Là, vous allez me dire « Ok, ce livre il est juste bon pour les soignants, mais moi, prof de lettres, je m’en fiche ! » NON ! Il permets enfin de donner une image juste de l’équipe soignante, de ce que peut vivre un soignant, ses conséquences sur lui même ( je pense à l’aide-soignante qui s’est mutilé les bras, culpabilisant d’avoir maltraité un résident, en lui hurlant dessus, excédée et souffrant de ses conditions de travail ) mais aussi sur LE/LA résidente … que nous serons ou que vos grands parents, parents, frères, sœurs, ami-e-s, seront peut-être un jour.

Ce sujet nous touche tous. Il est important de lire ce récit qui, de mon point de vue de soignant, de femme de terrain, est très réaliste. De nous poser les bonnes questions pour améliorer le quotidien de tous-tes.

 » Ils reprennent vie dans mon cœur …  » 

… tous ces résidents que j’ai connu et avec eux, ces situations que j’ai vu, vécu, et pas forcément dans le bon sens. L’auteur retranscrit à merveille tous les types de maltraitance que l’on peut rencontrer et/ou provoquer dans cette institution. Elles sont si nombreuses, et pas forcément causées sciemment par le soignant.

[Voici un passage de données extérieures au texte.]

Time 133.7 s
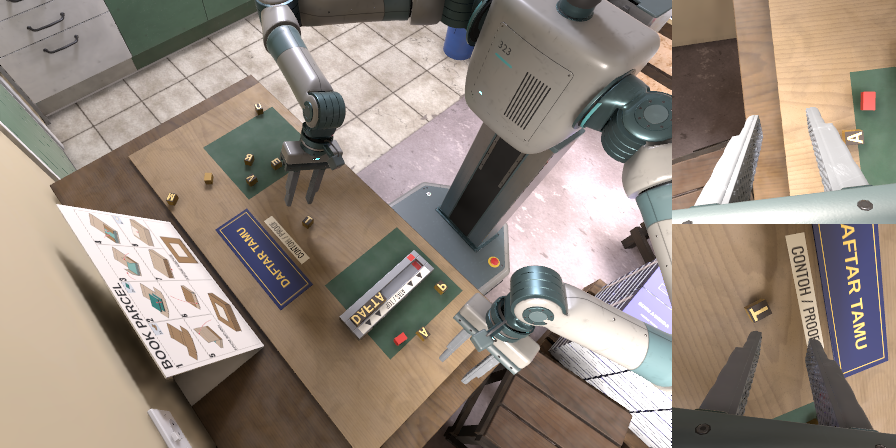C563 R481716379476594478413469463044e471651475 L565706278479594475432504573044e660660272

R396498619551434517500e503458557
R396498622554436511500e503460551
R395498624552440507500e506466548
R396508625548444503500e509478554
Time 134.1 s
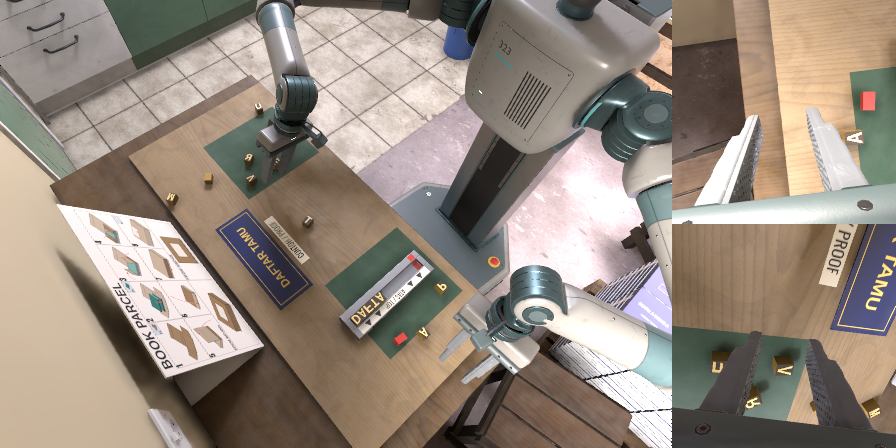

De nombreux facteurs externes rentrent en jeu. Non pas que je veuille minimiser les actes de maltraitance connus du grand public que par l’intermédiaire des journaux, au contraire, ce récit les aborde tous, les décortique, remets en question les habitudes de soin, des causes externes comme la notion de rendement, les restrictions budgétaires, les familles également ( oui la famille peut être maltraitante, comme, par exemple, cette femme qui automédique sa proche malgré les avertissements de la direction … par manque de confiance en l’équipe soignante ? Pour d’autres raisons ? Nous ne le saurons pas, elle ne s’est pas expliquée ), l’institution en elle même aussi  ( pas d’ascenseur adapté, pas de pièce adaptée en fonction des pathologies … jusqu’à aller à la nourriture ! ), ainsi que le manque de formation continue des professionnels.

Tout semble prétexte à la maltraitance, et pourtant, pensez à un plat inadapté pour un résident ayant une mauvaise dentition : il s’étouffera car les morceaux sont trop gros, ou un plateau laissé en vitesse sur la table, 1 mètre trop loin d’une personne ne pouvant se mouvoir, il ne mangera pas ou risque de chuter … bref, ce livre recèle de nombreux cas de maltraitance que la plupart des gens ne soupçonnerait pas de l’être !

On retrouve également de petites anecdotes, tristes, effrayantes, émouvantes … et la question de l’euthanasie est posée. En fin d’ouvrage, vous trouverez le  » Petit Guide pour trouver la bonne maison de retraite pour son-ses proches  » que je trouve assez pertinent.

« Nous avons su prolonger l’existence de nos parents : que souhaitons-nous en faire ? Je n’ai pas la réponse »

Cette phrase conclut ce court récit, fort enrichissant, terre à terre, adapté au profane qui ne connait rien au monde soignant.

Depuis 2009, fort heureusement, des initiatives ont été prises pour améliorer la qualité de vie en maison de retraite. Cependant, il reste encore du pain sur la planche.

Je vous encourage vivement à vous procurer ce livre de poche au prix modique de 7 euros, pour vous posez les bonnes questions sur ce que nous pouvons faire pour rendre la vie de nos aînés et de nos soignants agréable, pour ne plus laisser ces acteurs importants de notre société en souffrance et de côté.